Closed spulec closed 10 years ago
Good lord, HHS really did not make this easy.
What if we were to focus this primarily on recent data and data going forward? Do recent reports suffer the same inability to infer accurate dates as those from the 90's?
Yeah, it's pretty messy. I probably should have opened this before going as deep as I went.
It seems that relatively recent reports still suffer. See "Adverse Events in Hospitals: Medicare's Responses to Alleged Serious Events" linked from here. That report was published in October 2011. That was just the first page, but I can probably find more recent.
Sadly, the best option here is probably to use PDF tags. The current pipeline really has no good way to handle this, and validating a report without downloading the full PDF is a very important method in debugging and validating scrapers.
Wild idea: what about a HEAD
request that looks for Last-Modified? Dangerous, but if HHS is consistent about it, we could go with it.
$ curl --head https://oig.hhs.gov/oei/reports/oei-01-08-00590.pdf
HTTP/1.1 200 OK
Content-Length: 1068716
Content-Type: application/pdf
Last-Modified: Fri, 28 Oct 2011 16:19:43 GMT
Accept-Ranges: bytes
ETag: "958f16678d95cc1:29c9"
Server: Microsoft-IIS/6.0
X-Powered-By: ASP.NET
Date: Wed, 02 Jul 2014 02:00:03 GMT
Hmm, that's definitely an interesting idea. I tested about a dozen recent reports and it seemed accurate for all of them (within a few days). It looks like a lot of the old reports were uploaded some time in 2002 so we would either need to exclude those or use the current hack system.

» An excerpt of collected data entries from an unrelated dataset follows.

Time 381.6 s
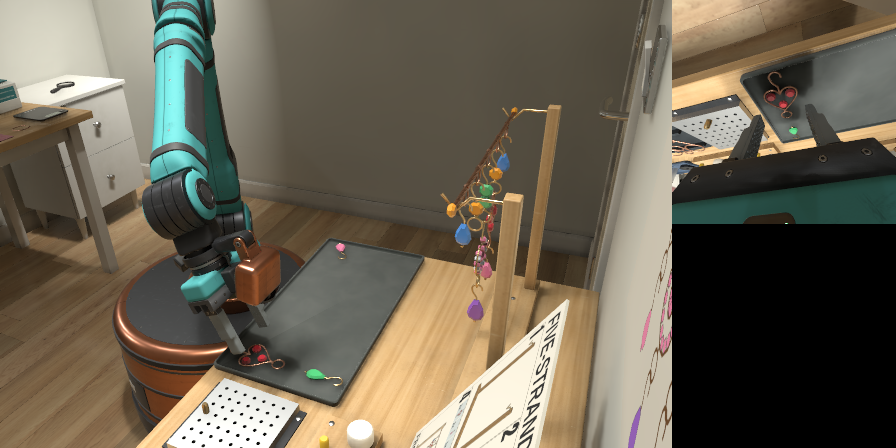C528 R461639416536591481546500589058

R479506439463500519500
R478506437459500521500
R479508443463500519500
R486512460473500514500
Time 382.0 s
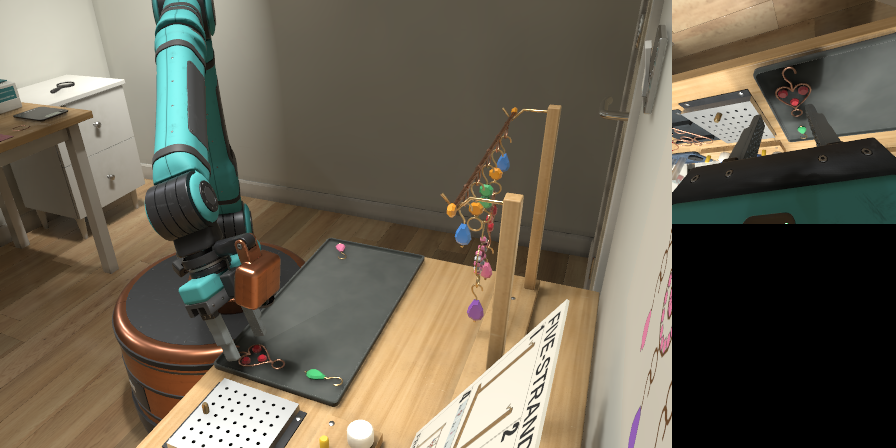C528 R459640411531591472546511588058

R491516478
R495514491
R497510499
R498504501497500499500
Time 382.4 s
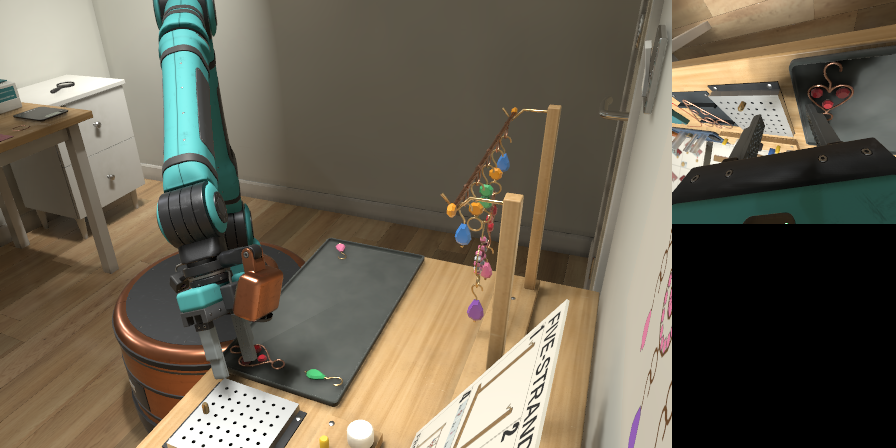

As you mentioned this could obviously be dangerous if a report is updated or replaced with a different copy for some reason. I actually feel pretty good about it though given my small test. The worst case scenario I can think of is a bunch of old reports suddenly start reappearing with new published dates. This is obviously suboptimal, but I think it would be spotted fairly quickly.

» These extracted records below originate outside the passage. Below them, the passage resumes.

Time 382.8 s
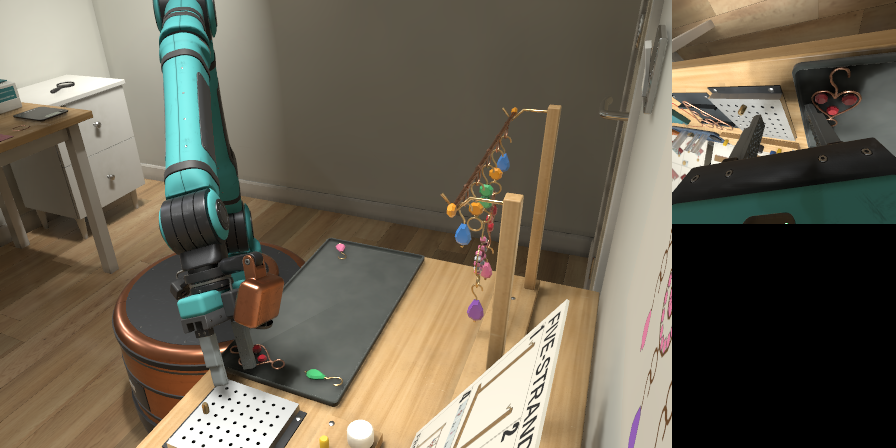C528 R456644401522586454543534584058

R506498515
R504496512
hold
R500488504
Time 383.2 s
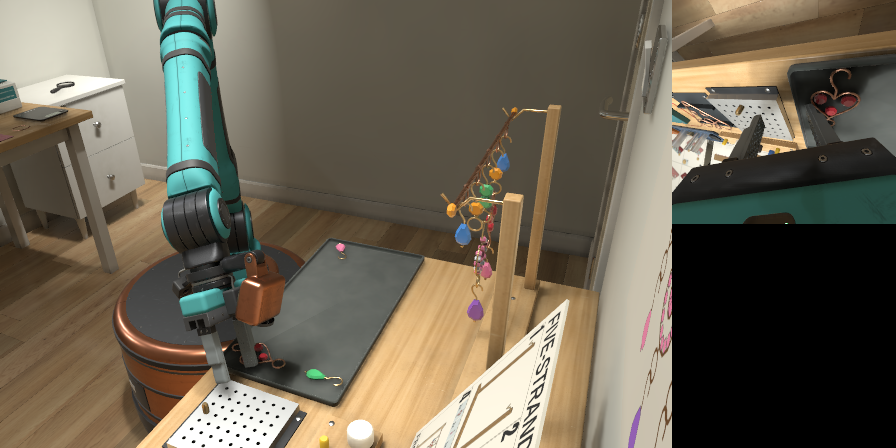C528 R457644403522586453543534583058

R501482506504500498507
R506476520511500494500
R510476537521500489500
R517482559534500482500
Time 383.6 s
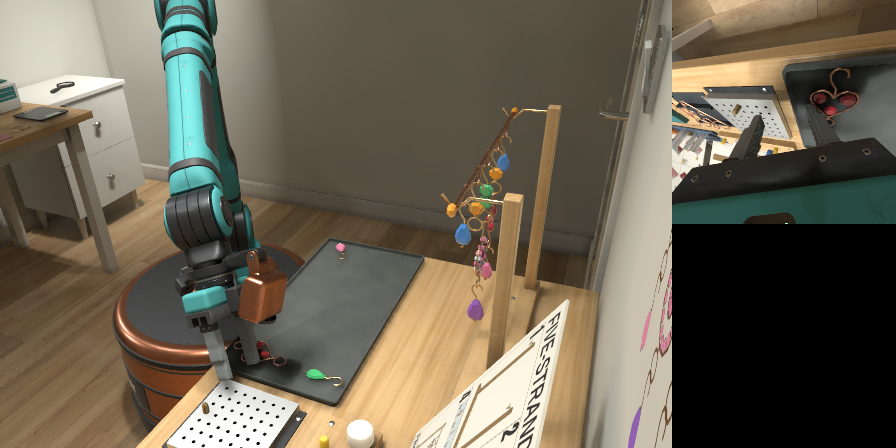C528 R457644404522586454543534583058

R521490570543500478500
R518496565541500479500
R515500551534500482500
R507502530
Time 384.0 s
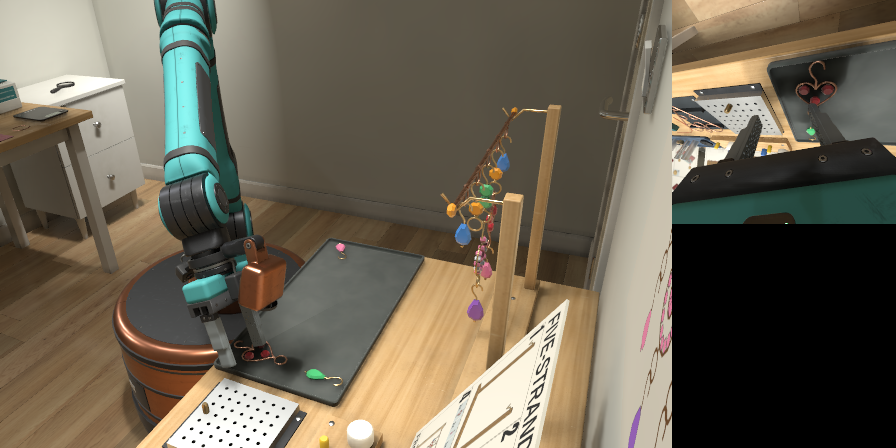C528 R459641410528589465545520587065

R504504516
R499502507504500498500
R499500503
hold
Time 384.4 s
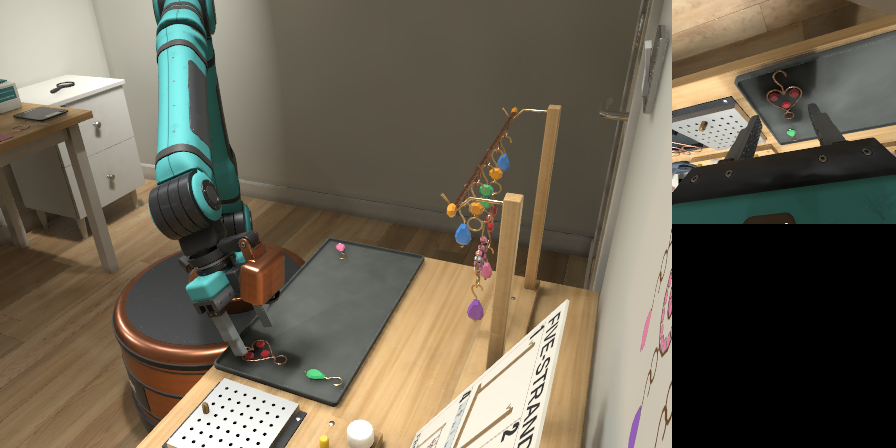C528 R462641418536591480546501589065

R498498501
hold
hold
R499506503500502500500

I'd be fine with this method for reports for 2002 onwards, and the current hack system for older ones (at least the hack will be bounded). That worst case, where older reports suddenly appear again, is not really that bad.

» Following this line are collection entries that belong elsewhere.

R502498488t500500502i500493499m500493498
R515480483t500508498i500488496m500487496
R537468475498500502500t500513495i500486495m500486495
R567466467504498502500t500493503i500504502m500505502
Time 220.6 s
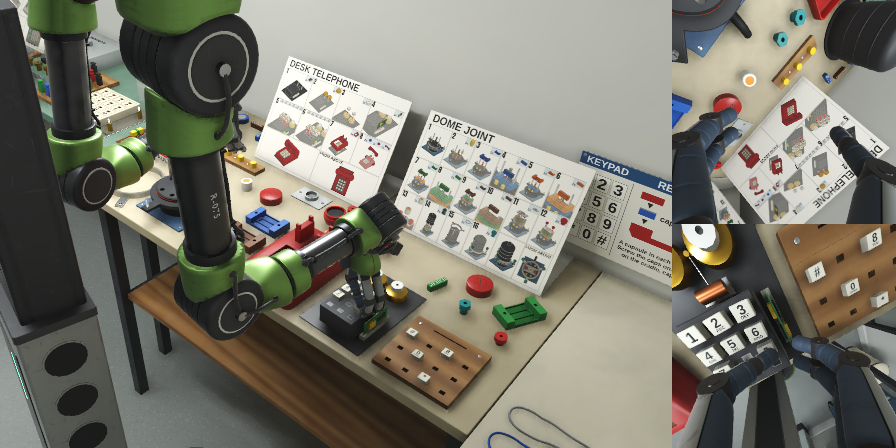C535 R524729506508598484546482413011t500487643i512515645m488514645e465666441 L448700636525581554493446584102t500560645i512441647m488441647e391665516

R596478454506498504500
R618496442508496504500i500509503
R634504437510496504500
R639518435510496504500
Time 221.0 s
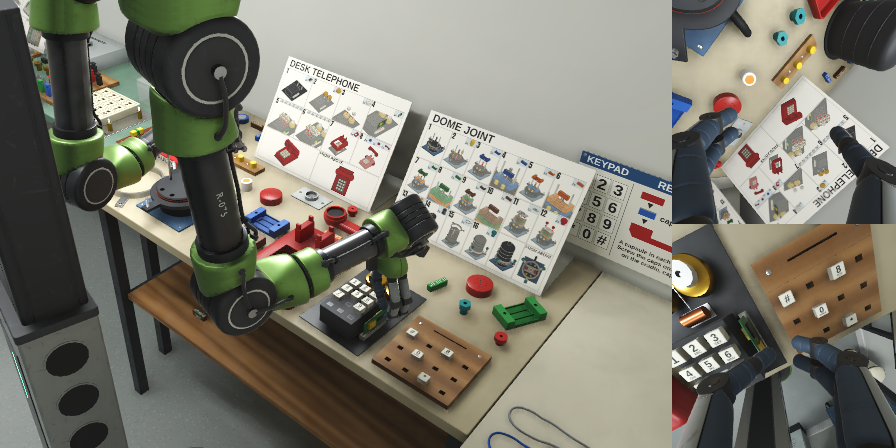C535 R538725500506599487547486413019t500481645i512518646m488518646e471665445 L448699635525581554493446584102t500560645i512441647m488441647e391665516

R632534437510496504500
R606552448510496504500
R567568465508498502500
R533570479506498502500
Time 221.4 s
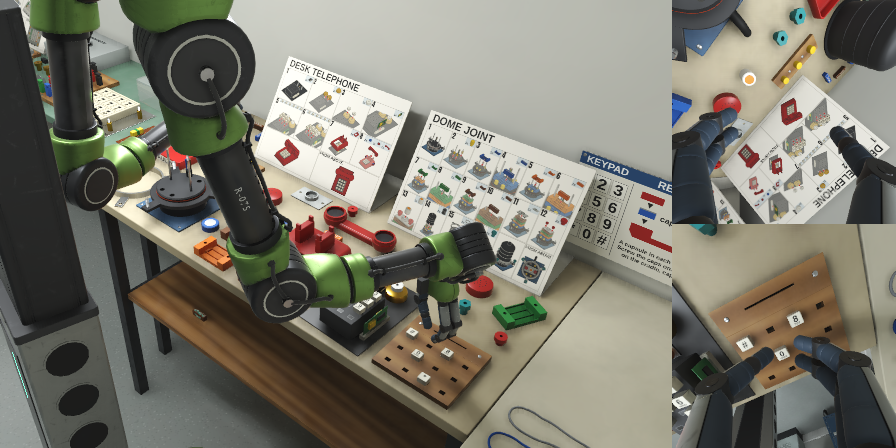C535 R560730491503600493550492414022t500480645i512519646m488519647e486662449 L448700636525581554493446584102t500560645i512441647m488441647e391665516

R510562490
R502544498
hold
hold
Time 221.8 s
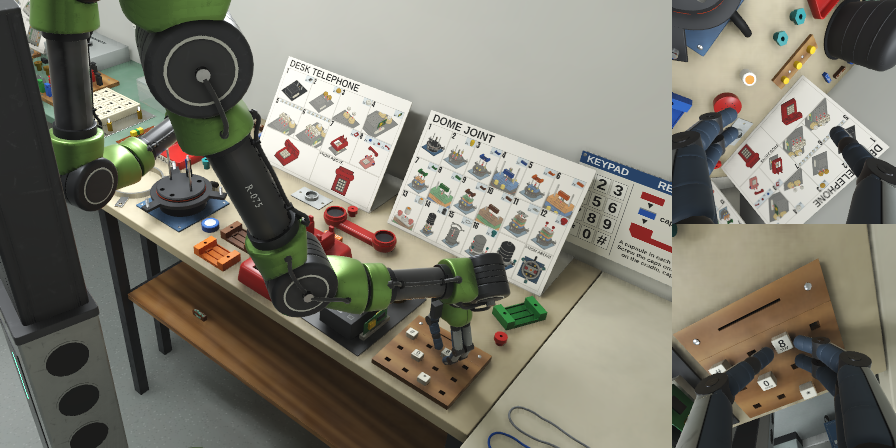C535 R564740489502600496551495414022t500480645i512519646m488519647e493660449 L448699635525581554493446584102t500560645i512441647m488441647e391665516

And this provides some good fodder to bring up with HHS - If you wouldn't mind adding some comments about all this to the top of the scraper, I'll contact HHS to bring them and our HHS discussions to their attention. Not high hopes, but you never know -- adding dates next to reports is not the heaviest lift in the world.
With the last commit, we use the Last-Modified header for reports that were published after 2002 and fallback to using the hack report id for reports before that.
All right, this seems worth testing for use. One big downside is that this results in a lot of extra requests to HHS during the script's run, even using --dry-run
. But whatever, it's HHS' fault.
I just did some testing and this looks great to me!
I just commented out the pdb
calls left in there, and am going to try downloading HHS' work to my servers. Do please go in and tinker further (on master, since I'm merging) to make the script more stable, if some of that debugging work wasn't actually left finished.
I did some cleanup on master and it looks a bit better now.
I'm planning on taking a look at the archives this week and evaluating how much uglier I would need to make the script to add them.
I added the archives for a few topics with https://github.com/unitedstates/inspectors-general/commit/c2e748d20db4c0c7d9a3c2c50f55e8311dfd365c, but the rest look like they are going to be a pain. I've added appropriate comments for the ones that I didn't add.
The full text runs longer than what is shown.